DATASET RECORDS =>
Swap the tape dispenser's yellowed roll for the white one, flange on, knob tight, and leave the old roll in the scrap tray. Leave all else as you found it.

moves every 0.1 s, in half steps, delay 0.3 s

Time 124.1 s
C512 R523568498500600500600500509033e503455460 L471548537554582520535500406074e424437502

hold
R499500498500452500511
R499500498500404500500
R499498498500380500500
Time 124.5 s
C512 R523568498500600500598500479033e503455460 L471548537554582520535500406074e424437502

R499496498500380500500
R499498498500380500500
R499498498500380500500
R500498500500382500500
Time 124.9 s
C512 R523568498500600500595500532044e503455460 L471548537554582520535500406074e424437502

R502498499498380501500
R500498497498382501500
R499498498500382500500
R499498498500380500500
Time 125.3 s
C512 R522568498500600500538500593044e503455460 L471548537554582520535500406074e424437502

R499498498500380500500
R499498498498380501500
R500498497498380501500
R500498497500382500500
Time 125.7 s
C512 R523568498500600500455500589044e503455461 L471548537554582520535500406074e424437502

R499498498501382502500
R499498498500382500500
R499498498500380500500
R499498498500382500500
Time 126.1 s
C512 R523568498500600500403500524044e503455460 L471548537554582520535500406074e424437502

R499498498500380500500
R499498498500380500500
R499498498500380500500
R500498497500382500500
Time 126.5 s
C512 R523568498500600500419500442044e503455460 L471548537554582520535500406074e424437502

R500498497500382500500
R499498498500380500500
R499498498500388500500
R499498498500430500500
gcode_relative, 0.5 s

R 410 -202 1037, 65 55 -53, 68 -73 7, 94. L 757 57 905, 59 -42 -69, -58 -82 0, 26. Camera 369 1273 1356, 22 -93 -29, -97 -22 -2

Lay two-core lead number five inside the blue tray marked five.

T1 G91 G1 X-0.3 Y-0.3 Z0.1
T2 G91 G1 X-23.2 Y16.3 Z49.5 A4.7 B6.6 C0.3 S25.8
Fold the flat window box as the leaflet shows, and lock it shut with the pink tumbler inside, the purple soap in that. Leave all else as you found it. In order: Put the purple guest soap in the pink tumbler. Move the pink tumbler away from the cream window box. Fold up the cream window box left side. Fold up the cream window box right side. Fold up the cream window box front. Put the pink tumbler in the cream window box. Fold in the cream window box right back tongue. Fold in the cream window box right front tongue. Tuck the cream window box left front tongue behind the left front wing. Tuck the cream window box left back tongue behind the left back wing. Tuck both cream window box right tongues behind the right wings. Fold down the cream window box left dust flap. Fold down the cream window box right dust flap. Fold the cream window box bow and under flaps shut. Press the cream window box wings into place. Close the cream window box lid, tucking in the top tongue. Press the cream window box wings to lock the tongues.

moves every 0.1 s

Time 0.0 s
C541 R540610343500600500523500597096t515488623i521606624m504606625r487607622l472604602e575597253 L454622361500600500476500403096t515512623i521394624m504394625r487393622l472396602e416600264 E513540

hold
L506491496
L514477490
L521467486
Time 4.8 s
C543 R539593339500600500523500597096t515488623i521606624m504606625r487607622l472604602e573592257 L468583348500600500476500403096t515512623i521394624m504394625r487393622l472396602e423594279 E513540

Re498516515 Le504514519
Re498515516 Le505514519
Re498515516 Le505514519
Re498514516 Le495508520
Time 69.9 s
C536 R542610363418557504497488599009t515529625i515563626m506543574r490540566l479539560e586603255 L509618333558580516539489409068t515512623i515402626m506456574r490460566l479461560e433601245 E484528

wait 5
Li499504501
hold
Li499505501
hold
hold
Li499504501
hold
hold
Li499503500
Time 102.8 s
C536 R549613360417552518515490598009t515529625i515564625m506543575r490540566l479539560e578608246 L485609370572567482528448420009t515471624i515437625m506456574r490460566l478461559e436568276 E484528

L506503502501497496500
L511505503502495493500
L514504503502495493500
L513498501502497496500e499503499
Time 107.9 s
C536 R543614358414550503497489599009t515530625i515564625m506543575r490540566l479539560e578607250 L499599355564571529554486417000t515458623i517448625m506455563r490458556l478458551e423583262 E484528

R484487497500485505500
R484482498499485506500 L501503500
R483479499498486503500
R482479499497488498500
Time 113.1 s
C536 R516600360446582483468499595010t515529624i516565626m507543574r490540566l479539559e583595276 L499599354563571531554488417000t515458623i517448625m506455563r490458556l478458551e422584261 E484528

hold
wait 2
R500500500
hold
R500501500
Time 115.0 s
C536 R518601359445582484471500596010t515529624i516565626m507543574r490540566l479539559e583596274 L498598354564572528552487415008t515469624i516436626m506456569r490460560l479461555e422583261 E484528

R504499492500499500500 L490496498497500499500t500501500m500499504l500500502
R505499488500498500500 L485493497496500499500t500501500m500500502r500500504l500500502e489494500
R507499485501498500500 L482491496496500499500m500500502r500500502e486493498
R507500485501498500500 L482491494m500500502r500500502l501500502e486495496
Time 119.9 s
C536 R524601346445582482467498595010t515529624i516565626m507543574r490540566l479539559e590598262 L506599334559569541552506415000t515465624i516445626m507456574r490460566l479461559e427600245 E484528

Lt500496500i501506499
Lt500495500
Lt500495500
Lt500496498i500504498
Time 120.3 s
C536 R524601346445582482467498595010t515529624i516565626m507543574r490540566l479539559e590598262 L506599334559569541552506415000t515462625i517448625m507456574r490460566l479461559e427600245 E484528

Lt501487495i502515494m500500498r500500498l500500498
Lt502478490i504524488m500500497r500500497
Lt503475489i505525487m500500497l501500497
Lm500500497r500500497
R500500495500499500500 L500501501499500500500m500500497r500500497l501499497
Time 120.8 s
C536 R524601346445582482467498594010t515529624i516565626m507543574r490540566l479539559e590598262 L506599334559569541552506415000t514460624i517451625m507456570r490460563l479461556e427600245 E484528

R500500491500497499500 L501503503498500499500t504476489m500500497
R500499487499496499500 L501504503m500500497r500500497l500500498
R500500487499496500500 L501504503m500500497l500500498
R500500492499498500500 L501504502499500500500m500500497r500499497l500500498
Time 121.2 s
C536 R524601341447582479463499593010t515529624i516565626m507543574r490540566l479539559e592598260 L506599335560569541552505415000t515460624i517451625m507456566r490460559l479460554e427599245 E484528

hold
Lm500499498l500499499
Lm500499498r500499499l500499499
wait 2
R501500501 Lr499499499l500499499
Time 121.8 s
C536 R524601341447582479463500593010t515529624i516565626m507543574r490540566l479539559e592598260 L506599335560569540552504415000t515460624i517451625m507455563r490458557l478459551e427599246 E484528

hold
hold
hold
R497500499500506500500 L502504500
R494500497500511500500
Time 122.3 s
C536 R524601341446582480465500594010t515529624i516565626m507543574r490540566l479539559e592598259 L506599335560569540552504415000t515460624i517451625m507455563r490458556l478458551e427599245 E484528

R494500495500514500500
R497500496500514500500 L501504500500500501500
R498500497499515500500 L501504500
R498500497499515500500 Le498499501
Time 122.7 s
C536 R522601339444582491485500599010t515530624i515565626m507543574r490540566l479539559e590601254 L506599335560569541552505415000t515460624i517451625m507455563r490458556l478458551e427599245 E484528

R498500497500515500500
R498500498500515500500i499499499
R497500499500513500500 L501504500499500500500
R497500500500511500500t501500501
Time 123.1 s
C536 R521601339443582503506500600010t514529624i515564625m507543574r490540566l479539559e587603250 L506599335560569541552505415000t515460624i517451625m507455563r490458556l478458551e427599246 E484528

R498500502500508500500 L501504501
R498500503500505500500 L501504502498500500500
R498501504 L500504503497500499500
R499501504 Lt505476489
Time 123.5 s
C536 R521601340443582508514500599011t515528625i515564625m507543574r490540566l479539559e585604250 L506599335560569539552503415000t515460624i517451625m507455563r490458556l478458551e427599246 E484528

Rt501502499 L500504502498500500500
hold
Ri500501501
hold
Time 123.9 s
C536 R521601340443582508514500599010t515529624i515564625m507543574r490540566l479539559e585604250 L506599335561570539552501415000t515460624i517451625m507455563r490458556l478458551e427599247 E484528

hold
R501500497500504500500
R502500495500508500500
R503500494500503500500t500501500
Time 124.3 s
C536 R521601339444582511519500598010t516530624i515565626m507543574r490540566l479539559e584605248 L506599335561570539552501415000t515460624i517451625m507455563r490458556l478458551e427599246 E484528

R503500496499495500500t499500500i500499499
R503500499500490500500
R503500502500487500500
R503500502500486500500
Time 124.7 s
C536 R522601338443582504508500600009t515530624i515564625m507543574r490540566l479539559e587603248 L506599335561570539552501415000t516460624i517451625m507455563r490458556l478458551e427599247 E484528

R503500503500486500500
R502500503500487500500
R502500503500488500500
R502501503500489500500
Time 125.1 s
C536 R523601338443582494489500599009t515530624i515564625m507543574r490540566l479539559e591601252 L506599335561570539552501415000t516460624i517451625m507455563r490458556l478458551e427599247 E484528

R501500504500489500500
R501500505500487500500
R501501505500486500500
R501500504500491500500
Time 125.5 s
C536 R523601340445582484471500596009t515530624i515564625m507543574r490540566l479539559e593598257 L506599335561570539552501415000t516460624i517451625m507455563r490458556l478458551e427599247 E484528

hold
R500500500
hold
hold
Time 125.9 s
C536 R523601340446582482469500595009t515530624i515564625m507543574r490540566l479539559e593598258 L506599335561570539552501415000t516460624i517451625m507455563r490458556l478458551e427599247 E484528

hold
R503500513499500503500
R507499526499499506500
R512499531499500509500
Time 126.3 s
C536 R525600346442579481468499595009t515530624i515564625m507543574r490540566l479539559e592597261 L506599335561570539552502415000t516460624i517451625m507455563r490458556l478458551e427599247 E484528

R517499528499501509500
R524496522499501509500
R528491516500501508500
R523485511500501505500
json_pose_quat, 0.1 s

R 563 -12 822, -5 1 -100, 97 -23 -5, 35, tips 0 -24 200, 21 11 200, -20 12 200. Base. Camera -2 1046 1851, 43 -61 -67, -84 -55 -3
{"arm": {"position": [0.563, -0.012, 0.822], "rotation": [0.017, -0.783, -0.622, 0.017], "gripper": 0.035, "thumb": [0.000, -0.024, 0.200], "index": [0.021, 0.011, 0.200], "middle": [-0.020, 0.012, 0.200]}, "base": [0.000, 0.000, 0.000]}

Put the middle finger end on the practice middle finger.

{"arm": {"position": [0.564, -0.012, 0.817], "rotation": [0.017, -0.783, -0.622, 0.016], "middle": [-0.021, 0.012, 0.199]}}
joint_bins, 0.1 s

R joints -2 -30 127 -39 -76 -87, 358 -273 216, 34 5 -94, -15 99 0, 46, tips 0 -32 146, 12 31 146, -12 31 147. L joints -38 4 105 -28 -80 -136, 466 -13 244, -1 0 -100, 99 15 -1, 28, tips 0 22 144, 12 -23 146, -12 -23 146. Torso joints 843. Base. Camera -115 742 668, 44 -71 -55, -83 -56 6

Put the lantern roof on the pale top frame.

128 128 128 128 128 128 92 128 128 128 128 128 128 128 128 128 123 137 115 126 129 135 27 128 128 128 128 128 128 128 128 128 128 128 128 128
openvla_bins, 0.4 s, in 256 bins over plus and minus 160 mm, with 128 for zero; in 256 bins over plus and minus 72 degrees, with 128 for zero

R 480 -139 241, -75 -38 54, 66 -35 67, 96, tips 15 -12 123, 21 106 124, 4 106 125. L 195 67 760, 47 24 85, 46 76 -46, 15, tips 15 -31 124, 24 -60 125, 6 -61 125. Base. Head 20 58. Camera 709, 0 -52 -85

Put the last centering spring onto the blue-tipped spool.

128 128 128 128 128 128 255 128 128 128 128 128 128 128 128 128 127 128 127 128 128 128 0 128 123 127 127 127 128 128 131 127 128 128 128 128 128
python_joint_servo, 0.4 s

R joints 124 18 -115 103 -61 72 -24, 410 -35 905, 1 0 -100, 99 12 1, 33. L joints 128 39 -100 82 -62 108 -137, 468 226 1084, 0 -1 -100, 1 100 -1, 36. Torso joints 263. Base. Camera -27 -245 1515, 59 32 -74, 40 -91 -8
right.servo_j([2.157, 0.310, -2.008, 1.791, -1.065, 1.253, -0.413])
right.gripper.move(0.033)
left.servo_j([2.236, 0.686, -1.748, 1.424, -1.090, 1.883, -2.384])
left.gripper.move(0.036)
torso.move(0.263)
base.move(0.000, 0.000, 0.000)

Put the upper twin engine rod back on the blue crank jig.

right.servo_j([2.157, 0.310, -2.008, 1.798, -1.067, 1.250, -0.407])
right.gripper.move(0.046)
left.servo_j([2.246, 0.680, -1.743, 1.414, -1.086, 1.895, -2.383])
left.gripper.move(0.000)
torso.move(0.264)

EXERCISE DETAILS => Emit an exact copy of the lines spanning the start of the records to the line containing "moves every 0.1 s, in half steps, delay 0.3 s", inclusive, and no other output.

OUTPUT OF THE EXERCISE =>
Swap the tape dispenser's yellowed roll for the white one, flange on, knob tight, and leave the old roll in the scrap tray. Leave all else as you found it.

moves every 0.1 s, in half steps, delay 0.3 s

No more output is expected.